Who should administer s.4 and s.8 medications in residential aged care?

During July 2022, ANMF members working in residential aged care, and their employers, may receive a consultation paper from the Victorian Department of Health regarding medication administration in residential aged care.

This follows the establishment of a working group to explore how medication management practices in residential aged care can be strengthened.

The focus is on residents who cannot self-administer medications (even with assistance), in particular those medications in Schedules 4 and 8.

Section 36E of the Victorian Drugs Poisons and Controlled Substances Act 1981 (the Act) requires that the approved provider of an aged care service must ensure a registered nurse is in place to manage the administration of Schedule 4, Schedule 8 and Schedule 9 medications supplied on prescription to high-level care residents.

These requirements apply to Victorian residential aged care services, regardless of whether they are operated by public, not-for-profit or private sector organisations.

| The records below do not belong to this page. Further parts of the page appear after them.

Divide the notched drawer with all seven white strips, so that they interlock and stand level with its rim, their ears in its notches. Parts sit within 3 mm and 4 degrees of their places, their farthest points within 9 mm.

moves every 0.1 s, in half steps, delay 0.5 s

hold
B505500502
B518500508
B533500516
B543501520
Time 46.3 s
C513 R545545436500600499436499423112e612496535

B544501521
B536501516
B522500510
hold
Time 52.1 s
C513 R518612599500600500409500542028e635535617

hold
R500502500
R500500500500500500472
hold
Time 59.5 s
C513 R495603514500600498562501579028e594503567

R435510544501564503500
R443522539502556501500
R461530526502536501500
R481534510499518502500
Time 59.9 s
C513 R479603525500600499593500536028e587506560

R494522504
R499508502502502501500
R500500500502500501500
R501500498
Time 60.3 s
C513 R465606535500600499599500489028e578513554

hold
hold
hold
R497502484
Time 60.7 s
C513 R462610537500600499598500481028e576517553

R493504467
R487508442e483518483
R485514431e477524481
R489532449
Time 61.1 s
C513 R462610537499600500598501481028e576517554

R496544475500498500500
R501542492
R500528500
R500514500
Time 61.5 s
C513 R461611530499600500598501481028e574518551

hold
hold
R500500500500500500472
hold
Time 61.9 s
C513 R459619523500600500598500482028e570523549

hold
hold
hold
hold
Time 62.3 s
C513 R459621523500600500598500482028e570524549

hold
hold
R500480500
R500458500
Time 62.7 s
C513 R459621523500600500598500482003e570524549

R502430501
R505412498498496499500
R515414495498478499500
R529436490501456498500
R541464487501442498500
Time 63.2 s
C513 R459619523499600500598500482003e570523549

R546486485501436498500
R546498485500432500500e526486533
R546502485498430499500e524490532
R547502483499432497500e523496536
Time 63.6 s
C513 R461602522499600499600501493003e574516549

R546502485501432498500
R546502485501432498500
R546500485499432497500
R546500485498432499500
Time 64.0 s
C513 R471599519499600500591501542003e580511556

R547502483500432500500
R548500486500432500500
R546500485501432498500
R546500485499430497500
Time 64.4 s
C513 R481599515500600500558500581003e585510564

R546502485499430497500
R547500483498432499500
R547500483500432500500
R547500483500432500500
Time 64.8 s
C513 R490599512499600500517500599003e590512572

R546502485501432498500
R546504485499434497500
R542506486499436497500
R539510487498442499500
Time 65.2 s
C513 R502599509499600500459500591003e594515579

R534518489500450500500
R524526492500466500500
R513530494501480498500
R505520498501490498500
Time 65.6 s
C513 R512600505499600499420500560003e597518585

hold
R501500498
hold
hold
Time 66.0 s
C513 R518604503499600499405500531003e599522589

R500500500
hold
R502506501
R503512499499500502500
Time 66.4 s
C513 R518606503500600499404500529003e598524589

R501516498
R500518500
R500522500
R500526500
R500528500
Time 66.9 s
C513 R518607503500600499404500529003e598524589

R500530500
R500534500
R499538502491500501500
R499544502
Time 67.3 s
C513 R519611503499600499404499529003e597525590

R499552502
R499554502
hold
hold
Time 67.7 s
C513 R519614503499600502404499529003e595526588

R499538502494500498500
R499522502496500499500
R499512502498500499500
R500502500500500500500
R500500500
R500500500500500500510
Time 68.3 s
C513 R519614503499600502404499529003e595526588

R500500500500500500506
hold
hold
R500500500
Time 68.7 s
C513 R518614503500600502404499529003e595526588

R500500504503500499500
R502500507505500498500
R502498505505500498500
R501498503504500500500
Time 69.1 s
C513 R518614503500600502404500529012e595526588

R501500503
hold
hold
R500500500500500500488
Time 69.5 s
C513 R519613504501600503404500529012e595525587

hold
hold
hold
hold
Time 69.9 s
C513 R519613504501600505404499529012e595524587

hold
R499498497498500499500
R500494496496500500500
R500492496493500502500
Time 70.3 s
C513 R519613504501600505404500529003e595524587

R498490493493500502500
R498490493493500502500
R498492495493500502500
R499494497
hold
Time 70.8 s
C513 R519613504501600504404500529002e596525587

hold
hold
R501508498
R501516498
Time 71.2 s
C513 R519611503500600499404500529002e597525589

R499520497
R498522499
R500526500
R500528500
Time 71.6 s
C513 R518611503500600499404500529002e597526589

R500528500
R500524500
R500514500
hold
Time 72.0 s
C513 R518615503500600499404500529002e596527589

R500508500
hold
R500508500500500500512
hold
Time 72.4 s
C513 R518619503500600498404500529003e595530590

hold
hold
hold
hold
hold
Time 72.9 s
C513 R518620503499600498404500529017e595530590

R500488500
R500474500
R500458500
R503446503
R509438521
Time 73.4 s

The consultation paper will explore:

  • the roles and responsibilities of registered nurses, enrolled nurses (both with and without notation) and personal care workers within a residential aged care facility in administering medications or supporting residents, particularly those with cognitive deficits, who need their medications administered to them.
  • whether there are additional safeguards that should be included in Victorian legislation that could better support the administration of medications for residential aged care residents i.e. should the Act include requirements that limit who can administer medications for residents who need medications administered to them.

ANMF strongly encourages members to participate in this consultation phase.

For many years the expectation under the Act that a registered nurse ‘manage’ the administration of medications has too often been compromised by the lack of appropriately trained staff to delegate administration of medicines to.

Since that amendment to the Act, we have seen significant growth in Victoria of Diploma-qualified enrolled nurses to whom registered nurses can comfortably delegate administration of medications, but providers too often try to spread that responsibility to personal care staff who are already run off their feet, and for whom no accredited training exists to undertake that administration responsibility for residents with cognitive difficulties.

ANMF supports amending the Act to require medications that can be harmful if they are not carefully and accurately administered – i.e. those listed in Schedules 4, 8 and 9 – to be administered by a nurse if the resident cannot self-administer. With the improvements to staffing promised by the Albanese Government (i.e. the Aged Care Royal Commission recommendation of 215 care minutes per resident per day) it is an ideal opportunity to address this anomaly while also increasing staffing numbers and skill mix in residential aged care.